Although triple-negative breast cancer can be sporadic, these cancers share traits that involve DNA repair defects with those occurring in BRCA-mutated carriers. Eighty percent of hereditary BRCA-mutated cancers share the triple-negative breast cancer phenotype. The prevalence of BRCA1 and BRCA2 mutations in triple-negative breast cancer ranges from 4 to 14.3 percent, and an additional 27 to 37 percent have somatic inactivation of BRCA1.

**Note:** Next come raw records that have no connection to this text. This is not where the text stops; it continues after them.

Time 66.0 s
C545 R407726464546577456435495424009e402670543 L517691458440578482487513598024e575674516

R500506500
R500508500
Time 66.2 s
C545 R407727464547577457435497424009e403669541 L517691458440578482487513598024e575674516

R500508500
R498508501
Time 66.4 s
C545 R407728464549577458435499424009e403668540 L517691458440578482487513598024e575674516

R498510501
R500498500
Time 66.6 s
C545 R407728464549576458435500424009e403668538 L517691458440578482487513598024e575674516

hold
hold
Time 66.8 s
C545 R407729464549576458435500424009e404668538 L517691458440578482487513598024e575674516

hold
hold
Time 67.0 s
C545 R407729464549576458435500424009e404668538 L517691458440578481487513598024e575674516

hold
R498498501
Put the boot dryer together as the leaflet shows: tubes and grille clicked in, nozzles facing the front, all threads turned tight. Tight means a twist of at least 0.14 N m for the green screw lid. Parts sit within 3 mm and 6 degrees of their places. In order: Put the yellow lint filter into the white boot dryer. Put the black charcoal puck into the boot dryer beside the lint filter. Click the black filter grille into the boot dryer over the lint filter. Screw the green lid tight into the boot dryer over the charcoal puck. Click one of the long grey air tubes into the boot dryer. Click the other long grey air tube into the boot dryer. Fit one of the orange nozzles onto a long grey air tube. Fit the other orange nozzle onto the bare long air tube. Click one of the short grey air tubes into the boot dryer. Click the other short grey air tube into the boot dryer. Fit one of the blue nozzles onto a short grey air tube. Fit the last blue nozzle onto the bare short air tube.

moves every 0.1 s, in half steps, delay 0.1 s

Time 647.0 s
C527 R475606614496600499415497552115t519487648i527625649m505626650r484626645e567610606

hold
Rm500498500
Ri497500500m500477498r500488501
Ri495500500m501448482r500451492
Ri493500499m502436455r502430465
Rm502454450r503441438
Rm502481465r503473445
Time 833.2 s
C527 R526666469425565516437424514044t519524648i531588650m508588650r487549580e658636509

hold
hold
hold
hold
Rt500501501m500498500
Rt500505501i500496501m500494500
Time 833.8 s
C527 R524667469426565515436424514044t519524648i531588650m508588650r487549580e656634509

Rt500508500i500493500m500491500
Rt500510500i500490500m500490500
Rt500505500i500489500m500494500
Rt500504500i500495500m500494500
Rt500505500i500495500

As a class, PARP inhibitors can cause profound damage to cancer cells in breast cancers that involve DNA repair pathway defects. A number of PARP inhibitors are undergoing clinical development, but none is yet FDA-approved for breast cancer.

OlympiAD and OlympiA: Clinical trial experience with olaparib

Cleveland Clinic is currently participating in two phase III clinical trials evaluating olaparib as a treatment for metastatic breast cancer as well as for stage II/III BRCA1/BRCA2, HER2-negative and triple-negative disease.
OlympiAD, the phase III trial on olaparib in metastatic breast cancer is ongoing but no longer recruiting participants and results are expected soon. In the meantime, Cleveland Clinic is enrolling patients in the OlympiA study, a phase III trial with olaparib as an adjuvant treatment for earlier-stage breast cancers with DNA repair defects — that is, in women with stage II and stage III breast cancer who have completed local treatment and neoadjuvant or adjuvant chemotherapy.
“We have enough evidence from metastatic breast cancer trials to know that olaparib is active in stage IV breast cancer. So now we want to see what kind of benefit stage II/III breast cancer patients will derive from use of olaparib,” Dr. Abraham says.
Olaparib was the first PARP inhibitor approved by both the FDA and the European Medicines Agency for patients with BRCA1/2 mutant ovarian cancer. In 2014, the FDA approved olaparib for patients with germline BRCA-mutated ovarian cancer who have undergone three or more lines of chemotherapy. The treatment was approved along with the BRACAnalysis CDx, a companion diagnostic test.